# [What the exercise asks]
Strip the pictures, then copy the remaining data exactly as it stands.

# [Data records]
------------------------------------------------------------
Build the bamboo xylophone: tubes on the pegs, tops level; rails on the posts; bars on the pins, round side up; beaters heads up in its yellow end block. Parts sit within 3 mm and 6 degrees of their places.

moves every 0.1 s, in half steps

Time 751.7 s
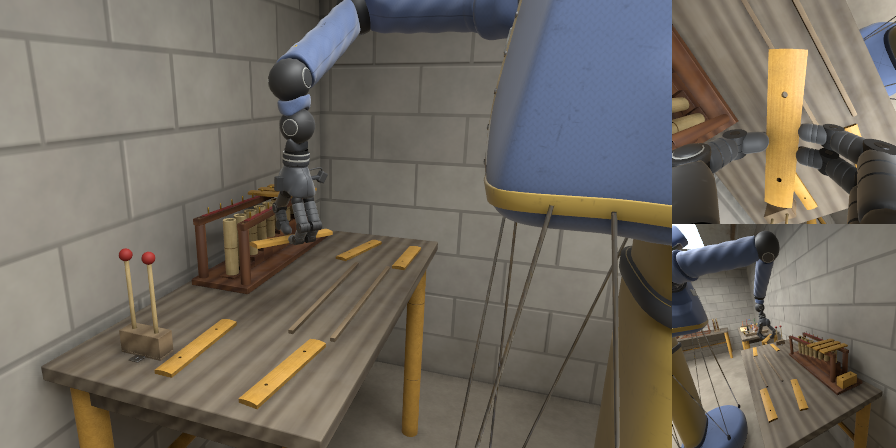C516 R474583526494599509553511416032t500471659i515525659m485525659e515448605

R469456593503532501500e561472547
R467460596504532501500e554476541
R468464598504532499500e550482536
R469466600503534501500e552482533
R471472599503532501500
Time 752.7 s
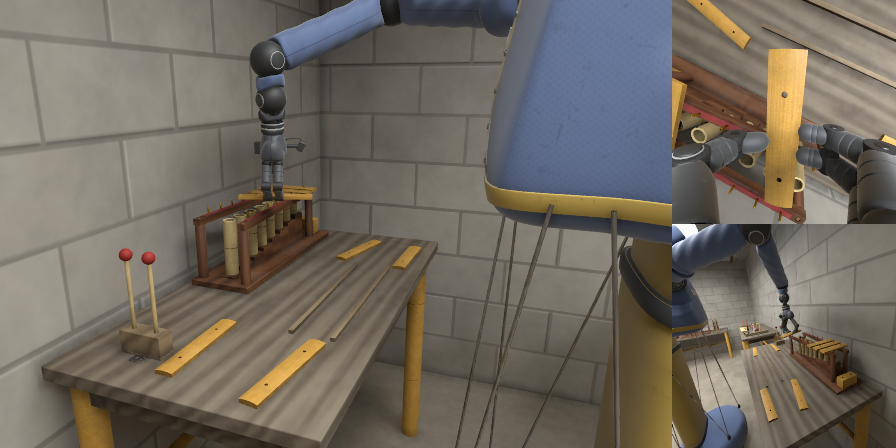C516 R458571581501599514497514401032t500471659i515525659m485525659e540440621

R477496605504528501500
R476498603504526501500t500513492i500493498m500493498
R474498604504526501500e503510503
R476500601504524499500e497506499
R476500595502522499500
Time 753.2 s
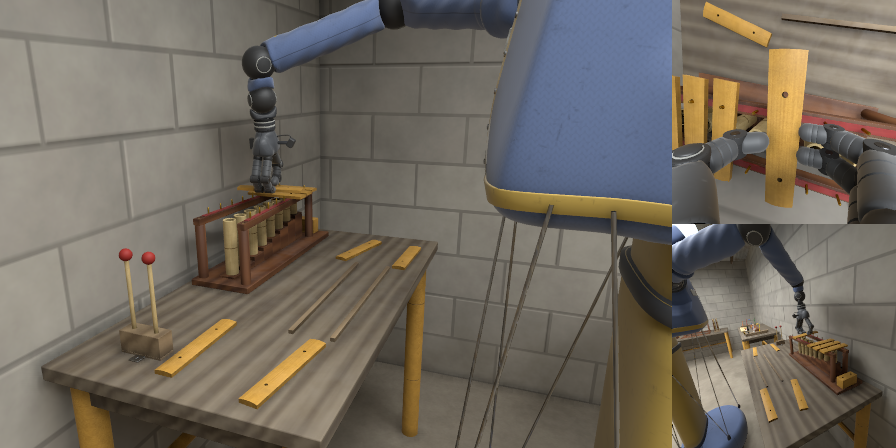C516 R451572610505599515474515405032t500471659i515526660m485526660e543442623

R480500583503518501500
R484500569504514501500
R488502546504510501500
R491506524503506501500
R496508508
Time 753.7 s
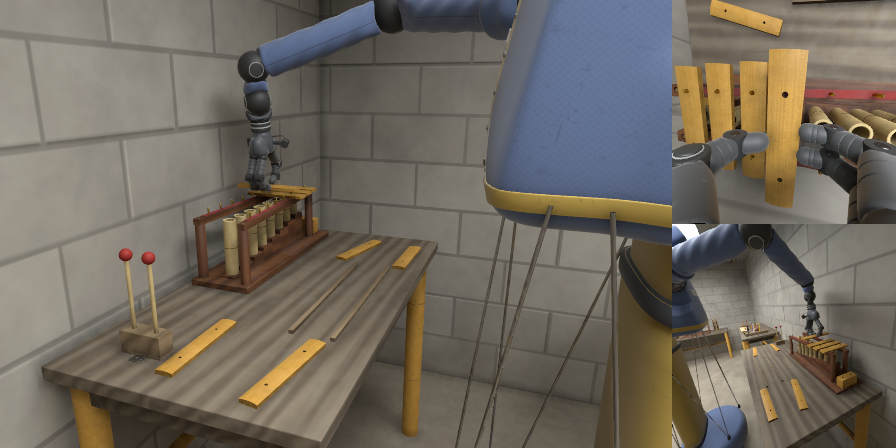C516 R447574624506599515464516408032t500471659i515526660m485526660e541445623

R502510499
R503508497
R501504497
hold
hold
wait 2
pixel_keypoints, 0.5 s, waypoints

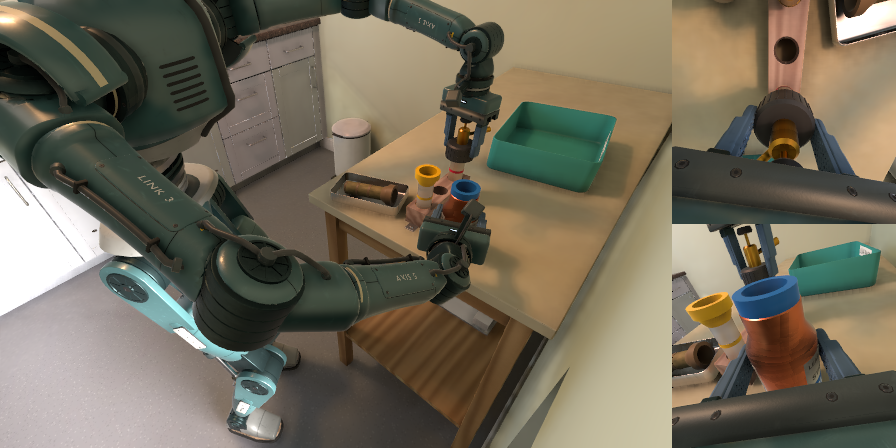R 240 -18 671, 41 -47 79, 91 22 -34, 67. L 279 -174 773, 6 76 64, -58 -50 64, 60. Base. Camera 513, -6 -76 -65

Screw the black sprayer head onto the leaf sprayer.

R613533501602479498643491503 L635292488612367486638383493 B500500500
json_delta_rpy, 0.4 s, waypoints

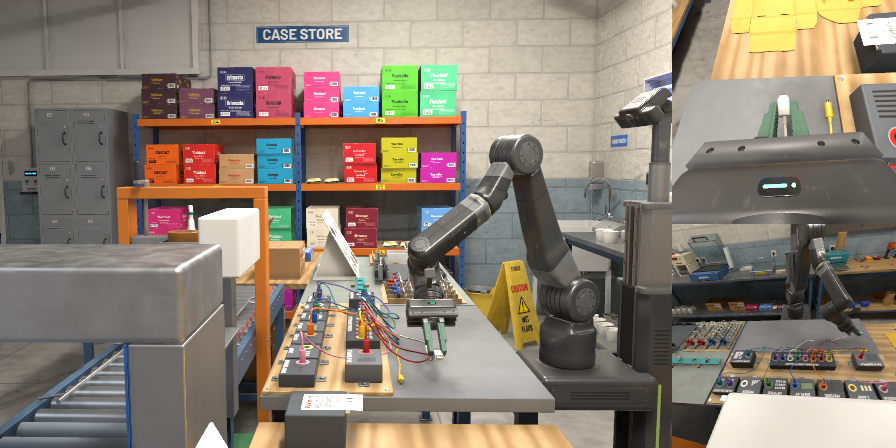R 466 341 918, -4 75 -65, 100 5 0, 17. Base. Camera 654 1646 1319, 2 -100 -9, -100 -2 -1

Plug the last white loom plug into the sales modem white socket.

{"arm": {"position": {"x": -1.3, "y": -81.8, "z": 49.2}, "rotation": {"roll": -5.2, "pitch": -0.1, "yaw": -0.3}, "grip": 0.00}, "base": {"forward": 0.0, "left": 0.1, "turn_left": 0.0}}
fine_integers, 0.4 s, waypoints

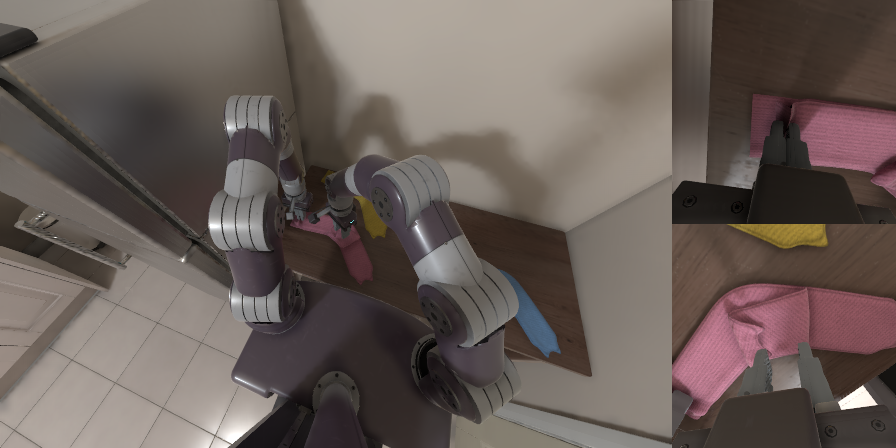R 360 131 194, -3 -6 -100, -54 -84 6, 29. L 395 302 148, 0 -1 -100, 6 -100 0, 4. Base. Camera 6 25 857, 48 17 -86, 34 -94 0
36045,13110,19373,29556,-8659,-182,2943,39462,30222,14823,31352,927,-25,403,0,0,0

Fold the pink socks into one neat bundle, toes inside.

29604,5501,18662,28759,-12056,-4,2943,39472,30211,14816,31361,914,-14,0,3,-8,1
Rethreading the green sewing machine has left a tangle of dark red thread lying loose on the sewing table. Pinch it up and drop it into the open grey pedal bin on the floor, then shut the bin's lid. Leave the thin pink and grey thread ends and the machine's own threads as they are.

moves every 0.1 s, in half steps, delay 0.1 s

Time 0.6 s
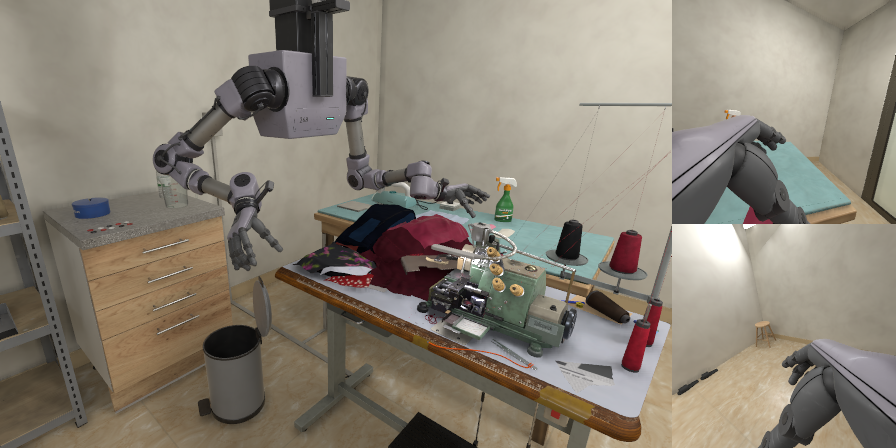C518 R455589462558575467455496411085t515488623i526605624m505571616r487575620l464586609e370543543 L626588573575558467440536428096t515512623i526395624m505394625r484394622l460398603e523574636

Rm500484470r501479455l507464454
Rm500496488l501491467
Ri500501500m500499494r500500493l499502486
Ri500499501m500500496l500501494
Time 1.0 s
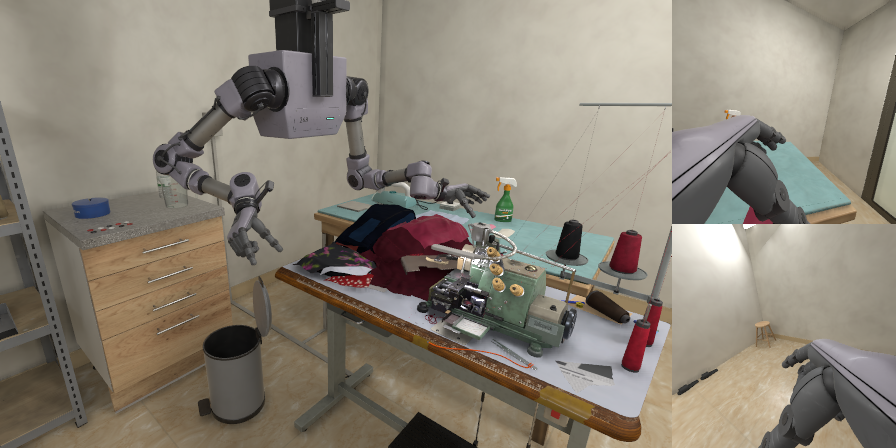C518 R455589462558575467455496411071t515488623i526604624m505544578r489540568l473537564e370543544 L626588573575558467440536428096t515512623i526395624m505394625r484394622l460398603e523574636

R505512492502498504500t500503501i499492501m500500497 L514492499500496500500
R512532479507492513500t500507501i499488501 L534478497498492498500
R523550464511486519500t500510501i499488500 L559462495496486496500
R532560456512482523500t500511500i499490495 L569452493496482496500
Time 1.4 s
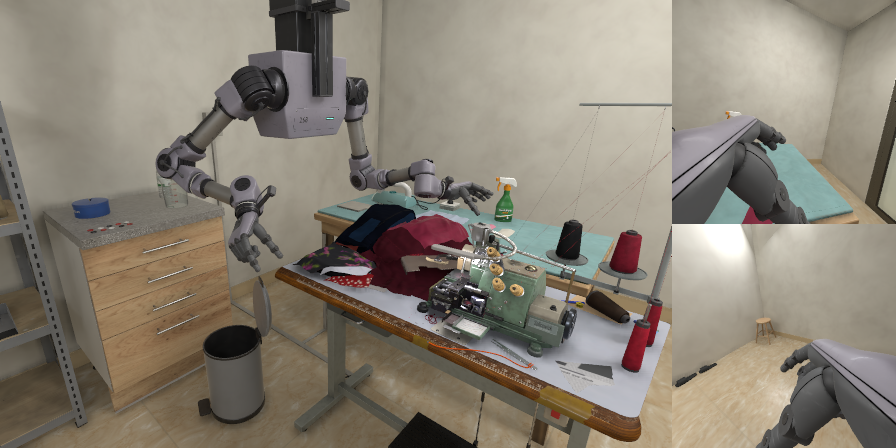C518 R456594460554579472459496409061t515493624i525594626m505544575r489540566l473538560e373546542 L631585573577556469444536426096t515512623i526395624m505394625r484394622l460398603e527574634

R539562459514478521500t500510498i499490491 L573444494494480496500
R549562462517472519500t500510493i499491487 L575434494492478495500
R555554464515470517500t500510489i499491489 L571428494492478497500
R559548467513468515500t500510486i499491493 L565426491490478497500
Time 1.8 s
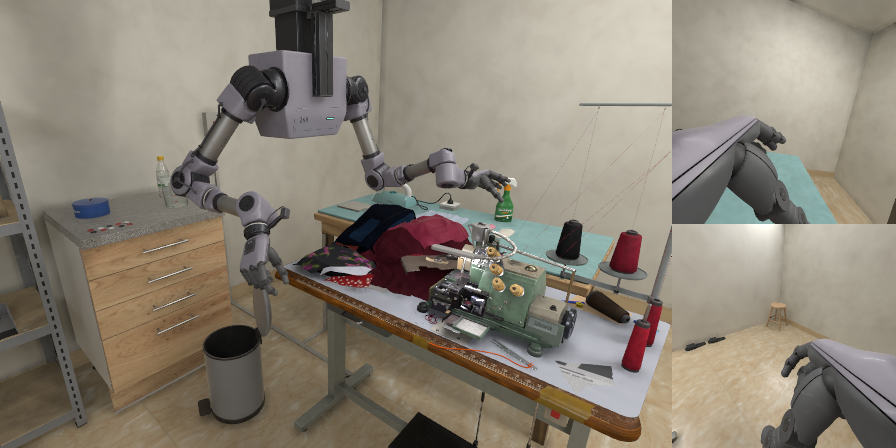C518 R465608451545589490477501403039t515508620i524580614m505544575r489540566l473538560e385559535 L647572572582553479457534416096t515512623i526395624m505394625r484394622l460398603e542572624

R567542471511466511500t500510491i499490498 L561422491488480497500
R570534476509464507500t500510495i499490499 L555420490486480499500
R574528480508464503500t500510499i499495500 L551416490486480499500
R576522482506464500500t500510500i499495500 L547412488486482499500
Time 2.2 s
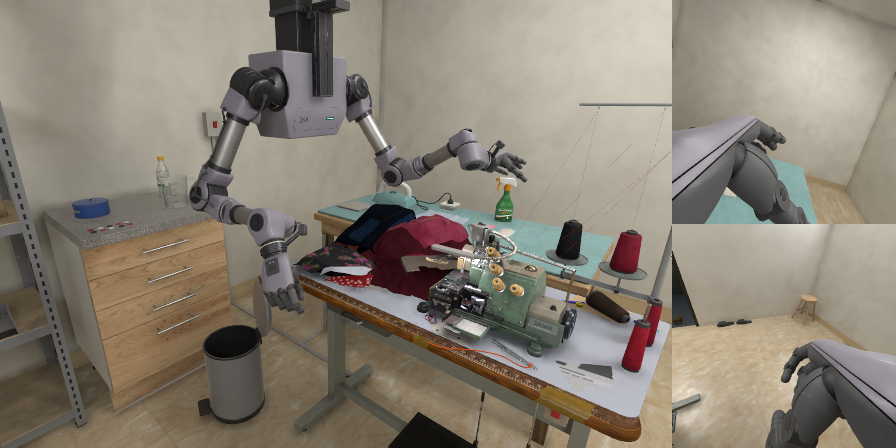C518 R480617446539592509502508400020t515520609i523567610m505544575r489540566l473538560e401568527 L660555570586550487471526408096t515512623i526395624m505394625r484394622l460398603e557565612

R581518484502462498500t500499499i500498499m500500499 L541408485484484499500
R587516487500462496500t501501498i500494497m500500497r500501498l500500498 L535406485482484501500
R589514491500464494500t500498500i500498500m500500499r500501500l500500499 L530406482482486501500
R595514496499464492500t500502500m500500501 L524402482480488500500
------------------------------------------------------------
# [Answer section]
Build the bamboo xylophone: tubes on the pegs, tops level; rails on the posts; bars on the pins, round side up; beaters heads up in its yellow end block. Parts sit within 3 mm and 6 degrees of their places.

moves every 0.1 s, in half steps

Time 751.7 s
C516 R474583526494599509553511416032t500471659i515525659m485525659e515448605

R469456593503532501500e561472547
R467460596504532501500e554476541
R468464598504532499500e550482536
R469466600503534501500e552482533
R471472599503532501500
Time 752.7 s
C516 R458571581501599514497514401032t500471659i515525659m485525659e540440621

R477496605504528501500
R476498603504526501500t500513492i500493498m500493498
R474498604504526501500e503510503
R476500601504524499500e497506499
R476500595502522499500
Time 753.2 s
C516 R451572610505599515474515405032t500471659i515526660m485526660e543442623

R480500583503518501500
R484500569504514501500
R488502546504510501500
R491506524503506501500
R496508508
Time 753.7 s
C516 R447574624506599515464516408032t500471659i515526660m485526660e541445623

R502510499
R503508497
R501504497
hold
hold
wait 2
pixel_keypoints, 0.5 s, waypoints

R 240 -18 671, 41 -47 79, 91 22 -34, 67. L 279 -174 773, 6 76 64, -58 -50 64, 60. Base. Camera 513, -6 -76 -65

Screw the black sprayer head onto the leaf sprayer.

R613533501602479498643491503 L635292488612367486638383493 B500500500
json_delta_rpy, 0.4 s, waypoints

R 466 341 918, -4 75 -65, 100 5 0, 17. Base. Camera 654 1646 1319, 2 -100 -9, -100 -2 -1

Plug the last white loom plug into the sales modem white socket.

{"arm": {"position": {"x": -1.3, "y": -81.8, "z": 49.2}, "rotation": {"roll": -5.2, "pitch": -0.1, "yaw": -0.3}, "grip": 0.00}, "base": {"forward": 0.0, "left": 0.1, "turn_left": 0.0}}
fine_integers, 0.4 s, waypoints

R 360 131 194, -3 -6 -100, -54 -84 6, 29. L 395 302 148, 0 -1 -100, 6 -100 0, 4. Base. Camera 6 25 857, 48 17 -86, 34 -94 0
36045,13110,19373,29556,-8659,-182,2943,39462,30222,14823,31352,927,-25,403,0,0,0

Fold the pink socks into one neat bundle, toes inside.

29604,5501,18662,28759,-12056,-4,2943,39472,30211,14816,31361,914,-14,0,3,-8,1
Rethreading the green sewing machine has left a tangle of dark red thread lying loose on the sewing table. Pinch it up and drop it into the open grey pedal bin on the floor, then shut the bin's lid. Leave the thin pink and grey thread ends and the machine's own threads as they are.

moves every 0.1 s, in half steps, delay 0.1 s

Time 0.6 s
C518 R455589462558575467455496411085t515488623i526605624m505571616r487575620l464586609e370543543 L626588573575558467440536428096t515512623i526395624m505394625r484394622l460398603e523574636

Rm500484470r501479455l507464454
Rm500496488l501491467
Ri500501500m500499494r500500493l499502486
Ri500499501m500500496l500501494
Time 1.0 s
C518 R455589462558575467455496411071t515488623i526604624m505544578r489540568l473537564e370543544 L626588573575558467440536428096t515512623i526395624m505394625r484394622l460398603e523574636

R505512492502498504500t500503501i499492501m500500497 L514492499500496500500
R512532479507492513500t500507501i499488501 L534478497498492498500
R523550464511486519500t500510501i499488500 L559462495496486496500
R532560456512482523500t500511500i499490495 L569452493496482496500
Time 1.4 s
C518 R456594460554579472459496409061t515493624i525594626m505544575r489540566l473538560e373546542 L631585573577556469444536426096t515512623i526395624m505394625r484394622l460398603e527574634

R539562459514478521500t500510498i499490491 L573444494494480496500
R549562462517472519500t500510493i499491487 L575434494492478495500
R555554464515470517500t500510489i499491489 L571428494492478497500
R559548467513468515500t500510486i499491493 L565426491490478497500
Time 1.8 s
C518 R465608451545589490477501403039t515508620i524580614m505544575r489540566l473538560e385559535 L647572572582553479457534416096t515512623i526395624m505394625r484394622l460398603e542572624

R567542471511466511500t500510491i499490498 L561422491488480497500
R570534476509464507500t500510495i499490499 L555420490486480499500
R574528480508464503500t500510499i499495500 L551416490486480499500
R576522482506464500500t500510500i499495500 L547412488486482499500
Time 2.2 s
C518 R480617446539592509502508400020t515520609i523567610m505544575r489540566l473538560e401568527 L660555570586550487471526408096t515512623i526395624m505394625r484394622l460398603e557565612

R581518484502462498500t500499499i500498499m500500499 L541408485484484499500
R587516487500462496500t501501498i500494497m500500497r500501498l500500498 L535406485482484501500
R589514491500464494500t500498500i500498500m500500499r500501500l500500499 L530406482482486501500
R595514496499464492500t500502500m500500501 L524402482480488500500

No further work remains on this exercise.